I’ve always liked Southwest. The last time I wrote about it in April 2018, I suggested that the LUV shares were cheaper than investors realized. Turnover was about $ 55 and went sideways for the next 24 months before the coronavirus sent it in mid-February. it has decreased by almost 25% in the last month.
MarketWatch published an article on March 7, two days before the Dow Jones correction of 2100 points, indicating that investors’ reaction to coronavirus and airline shares was completely exaggerated, citing comments from Michael Matousek, chief global trader for US global investors.
Matousek claimed that US carriers have strong balance sheets. Regardless of the extent of the outbreak, summer is also around the corner. Americans will take vacations.
“Will people stop going on holiday? No. Will companies stop traveling forever? No, said Matousek. “It’s oversold based on people’s fears.”

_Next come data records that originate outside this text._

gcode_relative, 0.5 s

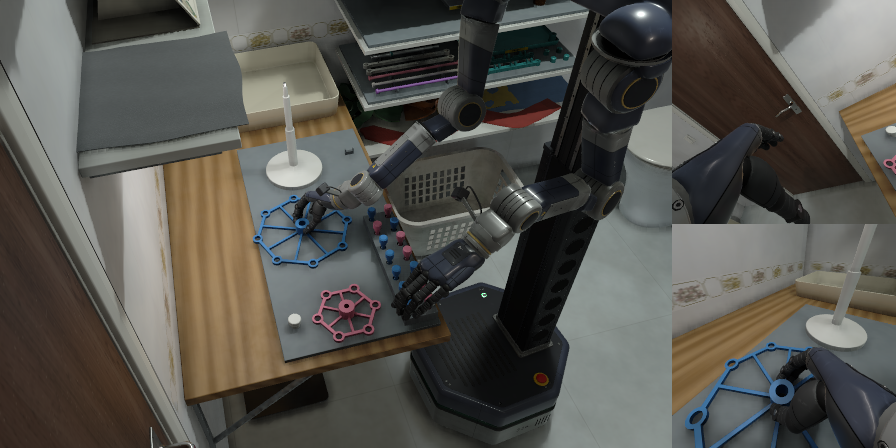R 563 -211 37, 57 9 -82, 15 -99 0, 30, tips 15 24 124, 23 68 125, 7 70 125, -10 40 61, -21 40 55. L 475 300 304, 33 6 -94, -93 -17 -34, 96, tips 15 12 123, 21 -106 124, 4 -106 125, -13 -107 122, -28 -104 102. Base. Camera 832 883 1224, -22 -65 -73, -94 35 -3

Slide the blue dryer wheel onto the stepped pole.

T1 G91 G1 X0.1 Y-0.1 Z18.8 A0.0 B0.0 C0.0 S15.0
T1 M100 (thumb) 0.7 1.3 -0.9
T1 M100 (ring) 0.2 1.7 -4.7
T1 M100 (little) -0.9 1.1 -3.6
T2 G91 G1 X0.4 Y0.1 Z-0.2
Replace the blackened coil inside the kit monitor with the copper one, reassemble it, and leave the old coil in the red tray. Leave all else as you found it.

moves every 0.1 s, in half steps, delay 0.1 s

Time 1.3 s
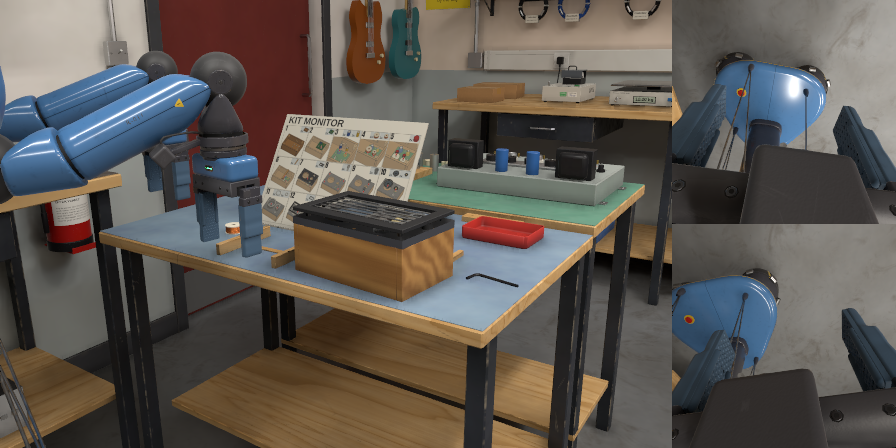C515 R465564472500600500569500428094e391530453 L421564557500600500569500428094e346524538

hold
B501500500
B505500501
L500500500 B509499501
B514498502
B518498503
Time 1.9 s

The International Air Transport Association (IATA) estimates that the coronavirus could cost the global aviation industry more than $ 113 billion from canceled or postponed flights.
Buy JETS Over LUV Stock
Although it’s a large number, I think a smart bet next year would be to buy the US Global Jets ETF (NYSEARCA: JETS) – as I write this it crossed hands on $ 20.45 – and save some dry powder buy every week it drops more than 2% over the next 6-12 months.
The biggest reason I would invest in JETS over LUV or even AAL is that it gives you diversification through its 33 holdings. The holding includes the airline’s shareholders, airport owners and even Boeing (NYSE: BA), which will make a comeback when the 737 MAX is back and the coronavirus has been eradicated.
And for those who really like Southwest, it is currently the largest holding of the exchange-traded fund with a weight of 14.42%, 41 points higher than Delta (NYSE: DAL), the second largest holding.
JETS charges 0.60%, which is not cheap compared to an S&P 500 Index ETF. But if you want to invest in the aviation industry recovering from the latest hiccup to its lucrative growth, JETS is the best way to go.
I like LUV. I even like AAL for speculative bets. But you can not beat JETS if you want to cover your bases while reducing company-specific risk.
As Warren Buffett says, “Be greedy when others are afraid.”
Will Ashworth has been writing about full-time investing since 2008. Publications where he has appeared include InvestorPlace, The Motley Fool Canada, Investopedia, Kiplinger and several others in both the United States and Canada. He especially likes to create model portfolios that pass the test of time. He lives in Halifax, Nova Scotia. At the time of writing, he had no position in any of the above-mentioned securities.